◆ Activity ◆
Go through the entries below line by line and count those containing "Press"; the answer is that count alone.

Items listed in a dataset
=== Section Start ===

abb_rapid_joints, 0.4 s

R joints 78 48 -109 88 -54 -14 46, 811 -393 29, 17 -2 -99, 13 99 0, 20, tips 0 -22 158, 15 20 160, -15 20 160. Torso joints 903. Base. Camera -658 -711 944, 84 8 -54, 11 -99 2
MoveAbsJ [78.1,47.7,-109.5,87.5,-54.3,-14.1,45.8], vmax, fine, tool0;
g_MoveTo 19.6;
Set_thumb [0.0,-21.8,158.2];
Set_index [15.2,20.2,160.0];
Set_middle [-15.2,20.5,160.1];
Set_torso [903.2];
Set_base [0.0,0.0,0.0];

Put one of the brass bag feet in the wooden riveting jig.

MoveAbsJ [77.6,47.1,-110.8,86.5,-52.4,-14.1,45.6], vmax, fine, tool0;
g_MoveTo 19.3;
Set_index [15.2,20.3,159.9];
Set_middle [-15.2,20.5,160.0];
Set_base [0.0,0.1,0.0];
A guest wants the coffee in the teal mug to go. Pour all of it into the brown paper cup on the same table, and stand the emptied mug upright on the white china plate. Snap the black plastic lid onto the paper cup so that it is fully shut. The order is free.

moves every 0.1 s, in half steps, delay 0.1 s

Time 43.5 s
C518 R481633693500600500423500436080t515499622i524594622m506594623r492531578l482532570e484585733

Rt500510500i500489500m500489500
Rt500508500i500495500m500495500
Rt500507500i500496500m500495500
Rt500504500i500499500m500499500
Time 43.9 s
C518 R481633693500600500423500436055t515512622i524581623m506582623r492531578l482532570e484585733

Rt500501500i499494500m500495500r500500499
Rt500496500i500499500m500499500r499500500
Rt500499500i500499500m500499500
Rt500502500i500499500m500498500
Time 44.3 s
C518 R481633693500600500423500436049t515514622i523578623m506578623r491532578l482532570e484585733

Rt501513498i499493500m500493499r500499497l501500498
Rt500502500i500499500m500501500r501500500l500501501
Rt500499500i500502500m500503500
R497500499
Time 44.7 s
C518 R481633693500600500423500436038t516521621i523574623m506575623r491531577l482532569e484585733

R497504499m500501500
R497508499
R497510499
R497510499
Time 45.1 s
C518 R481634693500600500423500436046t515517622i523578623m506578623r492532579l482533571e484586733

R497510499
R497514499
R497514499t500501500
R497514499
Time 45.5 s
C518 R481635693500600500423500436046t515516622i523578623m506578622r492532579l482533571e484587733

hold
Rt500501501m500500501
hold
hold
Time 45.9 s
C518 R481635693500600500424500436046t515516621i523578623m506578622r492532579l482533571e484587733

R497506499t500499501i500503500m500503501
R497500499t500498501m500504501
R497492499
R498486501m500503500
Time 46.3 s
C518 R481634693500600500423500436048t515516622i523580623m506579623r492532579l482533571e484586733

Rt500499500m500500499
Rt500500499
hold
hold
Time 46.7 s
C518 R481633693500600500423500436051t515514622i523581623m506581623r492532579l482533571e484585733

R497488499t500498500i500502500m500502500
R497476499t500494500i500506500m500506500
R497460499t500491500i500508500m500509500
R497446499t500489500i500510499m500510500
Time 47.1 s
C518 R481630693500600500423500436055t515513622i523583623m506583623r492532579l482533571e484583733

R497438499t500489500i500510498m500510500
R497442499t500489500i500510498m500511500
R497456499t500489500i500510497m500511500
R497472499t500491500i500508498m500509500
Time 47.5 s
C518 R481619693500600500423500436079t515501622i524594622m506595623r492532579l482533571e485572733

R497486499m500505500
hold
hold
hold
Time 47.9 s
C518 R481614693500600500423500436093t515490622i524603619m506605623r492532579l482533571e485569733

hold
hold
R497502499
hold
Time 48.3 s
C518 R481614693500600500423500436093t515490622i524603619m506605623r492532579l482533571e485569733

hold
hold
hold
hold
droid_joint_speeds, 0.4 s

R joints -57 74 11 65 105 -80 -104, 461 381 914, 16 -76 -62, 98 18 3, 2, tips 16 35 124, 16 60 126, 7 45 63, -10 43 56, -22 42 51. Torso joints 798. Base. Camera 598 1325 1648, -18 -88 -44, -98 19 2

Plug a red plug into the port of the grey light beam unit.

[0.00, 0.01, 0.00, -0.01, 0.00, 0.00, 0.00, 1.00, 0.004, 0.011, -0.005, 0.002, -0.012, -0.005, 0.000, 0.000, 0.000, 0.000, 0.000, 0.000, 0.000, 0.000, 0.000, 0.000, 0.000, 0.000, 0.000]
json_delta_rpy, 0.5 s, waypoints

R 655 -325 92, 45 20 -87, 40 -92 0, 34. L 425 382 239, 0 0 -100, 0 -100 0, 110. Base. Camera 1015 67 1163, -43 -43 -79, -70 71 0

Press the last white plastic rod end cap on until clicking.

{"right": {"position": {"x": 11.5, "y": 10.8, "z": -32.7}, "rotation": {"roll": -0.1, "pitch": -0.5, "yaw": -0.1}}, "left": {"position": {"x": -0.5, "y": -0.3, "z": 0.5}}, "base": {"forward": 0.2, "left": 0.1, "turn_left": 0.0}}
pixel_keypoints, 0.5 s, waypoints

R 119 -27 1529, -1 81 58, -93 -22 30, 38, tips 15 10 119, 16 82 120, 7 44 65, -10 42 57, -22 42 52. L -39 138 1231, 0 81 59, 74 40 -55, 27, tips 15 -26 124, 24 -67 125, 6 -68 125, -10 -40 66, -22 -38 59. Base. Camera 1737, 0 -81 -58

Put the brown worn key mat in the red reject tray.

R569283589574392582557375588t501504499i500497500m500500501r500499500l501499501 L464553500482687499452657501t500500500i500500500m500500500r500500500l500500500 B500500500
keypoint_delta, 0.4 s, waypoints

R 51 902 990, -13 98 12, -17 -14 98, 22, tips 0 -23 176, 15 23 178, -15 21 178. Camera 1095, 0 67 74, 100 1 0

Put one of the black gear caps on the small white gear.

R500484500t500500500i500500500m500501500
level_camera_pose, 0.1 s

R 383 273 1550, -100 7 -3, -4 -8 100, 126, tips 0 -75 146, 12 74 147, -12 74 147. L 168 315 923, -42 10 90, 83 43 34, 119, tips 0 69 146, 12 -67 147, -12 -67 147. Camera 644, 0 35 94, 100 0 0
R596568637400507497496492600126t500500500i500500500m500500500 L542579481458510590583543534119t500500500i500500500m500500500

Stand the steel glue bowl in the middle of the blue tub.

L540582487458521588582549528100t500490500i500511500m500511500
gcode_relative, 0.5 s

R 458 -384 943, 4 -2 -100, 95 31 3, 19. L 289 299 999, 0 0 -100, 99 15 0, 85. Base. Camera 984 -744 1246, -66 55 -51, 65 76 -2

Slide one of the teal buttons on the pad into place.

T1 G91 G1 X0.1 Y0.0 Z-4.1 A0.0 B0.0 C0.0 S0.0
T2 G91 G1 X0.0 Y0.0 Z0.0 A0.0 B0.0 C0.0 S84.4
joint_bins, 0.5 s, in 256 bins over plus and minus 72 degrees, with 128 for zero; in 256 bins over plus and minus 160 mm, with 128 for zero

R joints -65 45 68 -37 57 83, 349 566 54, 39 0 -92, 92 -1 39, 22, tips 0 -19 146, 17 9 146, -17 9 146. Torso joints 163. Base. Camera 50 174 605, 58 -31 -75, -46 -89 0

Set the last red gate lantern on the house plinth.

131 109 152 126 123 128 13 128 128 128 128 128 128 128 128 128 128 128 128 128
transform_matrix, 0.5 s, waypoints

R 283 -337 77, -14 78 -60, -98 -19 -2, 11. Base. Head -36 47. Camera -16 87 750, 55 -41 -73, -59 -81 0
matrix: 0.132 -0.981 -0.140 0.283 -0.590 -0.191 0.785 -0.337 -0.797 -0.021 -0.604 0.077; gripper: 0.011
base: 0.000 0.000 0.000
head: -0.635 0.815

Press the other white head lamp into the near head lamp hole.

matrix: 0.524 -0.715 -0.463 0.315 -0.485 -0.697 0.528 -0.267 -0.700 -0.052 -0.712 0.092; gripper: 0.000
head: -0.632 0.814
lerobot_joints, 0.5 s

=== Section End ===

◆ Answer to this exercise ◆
2